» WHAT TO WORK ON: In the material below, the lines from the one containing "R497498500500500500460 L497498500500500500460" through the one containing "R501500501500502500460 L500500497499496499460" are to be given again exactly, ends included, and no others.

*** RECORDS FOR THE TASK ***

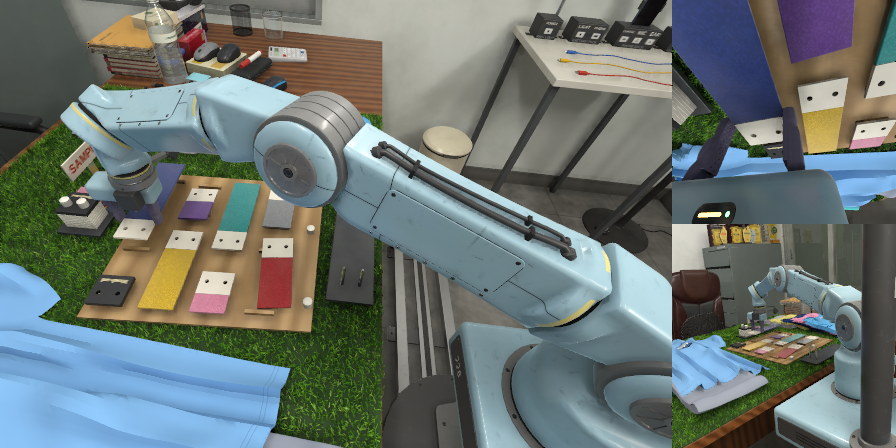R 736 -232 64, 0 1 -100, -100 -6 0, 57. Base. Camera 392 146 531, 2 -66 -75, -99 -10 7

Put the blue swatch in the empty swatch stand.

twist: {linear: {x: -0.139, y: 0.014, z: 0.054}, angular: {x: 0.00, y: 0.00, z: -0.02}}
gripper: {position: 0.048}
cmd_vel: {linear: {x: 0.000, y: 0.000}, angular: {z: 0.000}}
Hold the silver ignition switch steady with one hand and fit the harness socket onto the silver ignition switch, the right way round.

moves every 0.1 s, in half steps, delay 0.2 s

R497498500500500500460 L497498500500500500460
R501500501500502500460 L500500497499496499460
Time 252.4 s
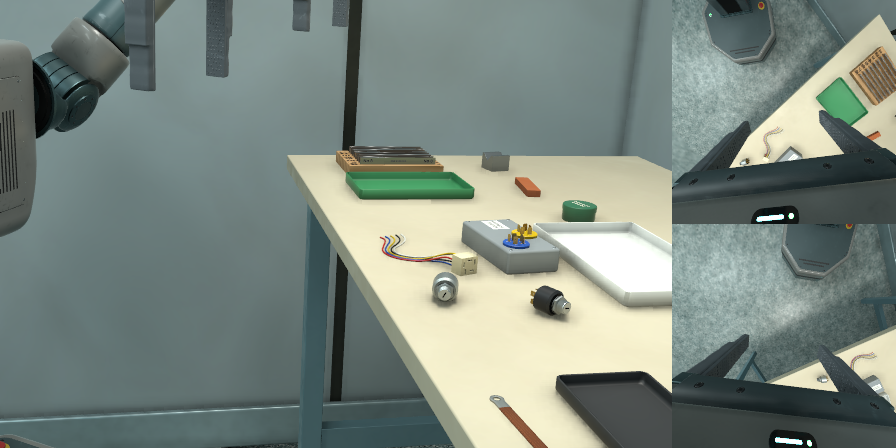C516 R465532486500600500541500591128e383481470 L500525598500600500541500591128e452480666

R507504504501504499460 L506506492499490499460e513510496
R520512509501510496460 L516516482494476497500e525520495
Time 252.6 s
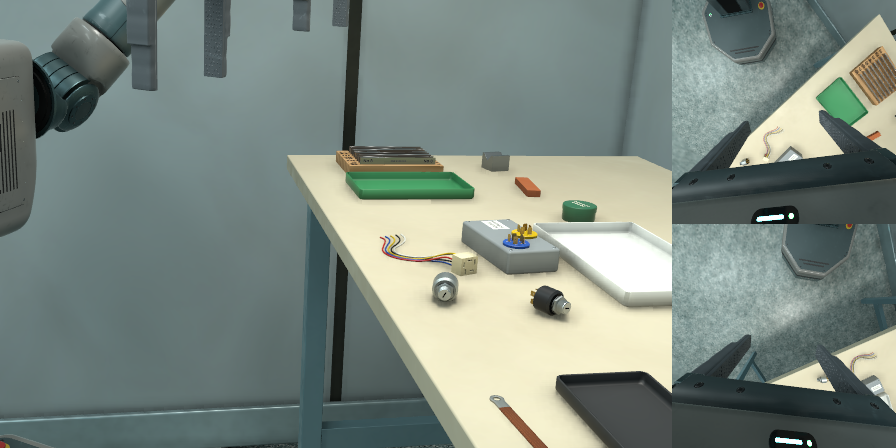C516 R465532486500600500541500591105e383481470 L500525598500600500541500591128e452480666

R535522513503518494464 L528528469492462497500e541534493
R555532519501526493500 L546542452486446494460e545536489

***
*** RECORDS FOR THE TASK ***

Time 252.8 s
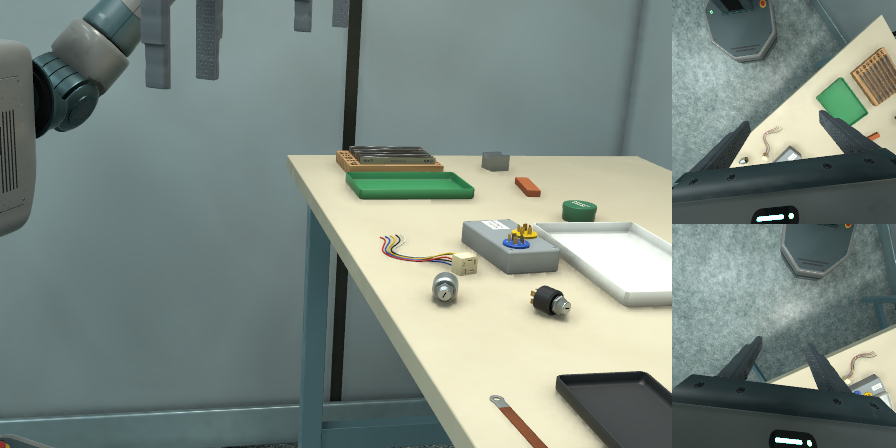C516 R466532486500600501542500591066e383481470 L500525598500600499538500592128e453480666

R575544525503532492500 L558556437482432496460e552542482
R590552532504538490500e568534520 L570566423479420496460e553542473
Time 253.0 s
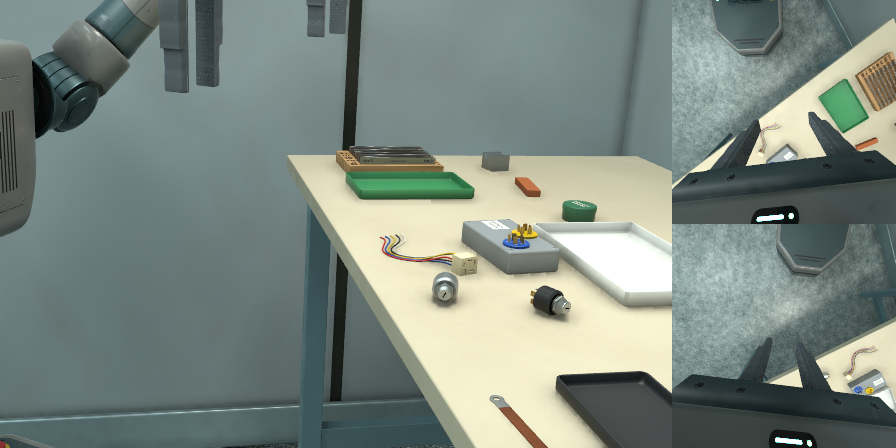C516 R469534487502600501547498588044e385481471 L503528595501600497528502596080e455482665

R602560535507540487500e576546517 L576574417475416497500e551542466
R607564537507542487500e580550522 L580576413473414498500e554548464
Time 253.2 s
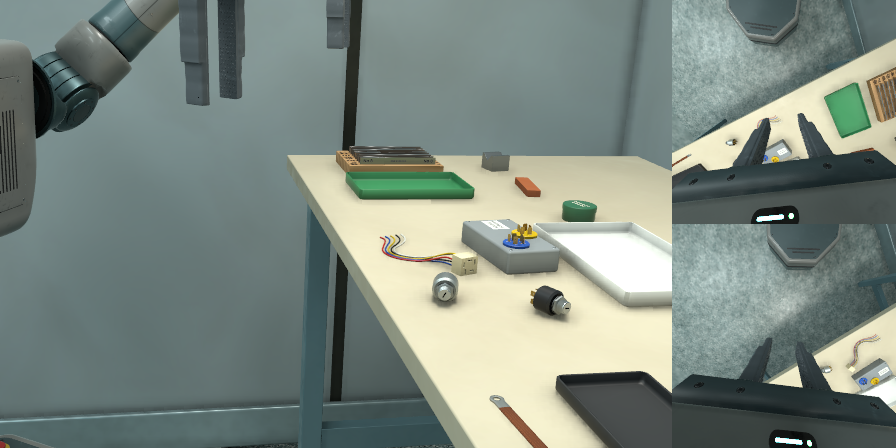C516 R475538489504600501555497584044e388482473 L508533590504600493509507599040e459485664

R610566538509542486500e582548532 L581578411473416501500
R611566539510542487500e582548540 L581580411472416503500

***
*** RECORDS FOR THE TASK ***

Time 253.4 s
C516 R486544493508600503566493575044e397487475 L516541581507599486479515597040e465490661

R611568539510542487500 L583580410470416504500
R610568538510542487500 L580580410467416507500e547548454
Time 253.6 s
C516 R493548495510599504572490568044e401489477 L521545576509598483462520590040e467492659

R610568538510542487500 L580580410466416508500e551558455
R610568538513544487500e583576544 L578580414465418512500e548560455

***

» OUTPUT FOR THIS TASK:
R497498500500500500460 L497498500500500500460
R501500501500502500460 L500500497499496499460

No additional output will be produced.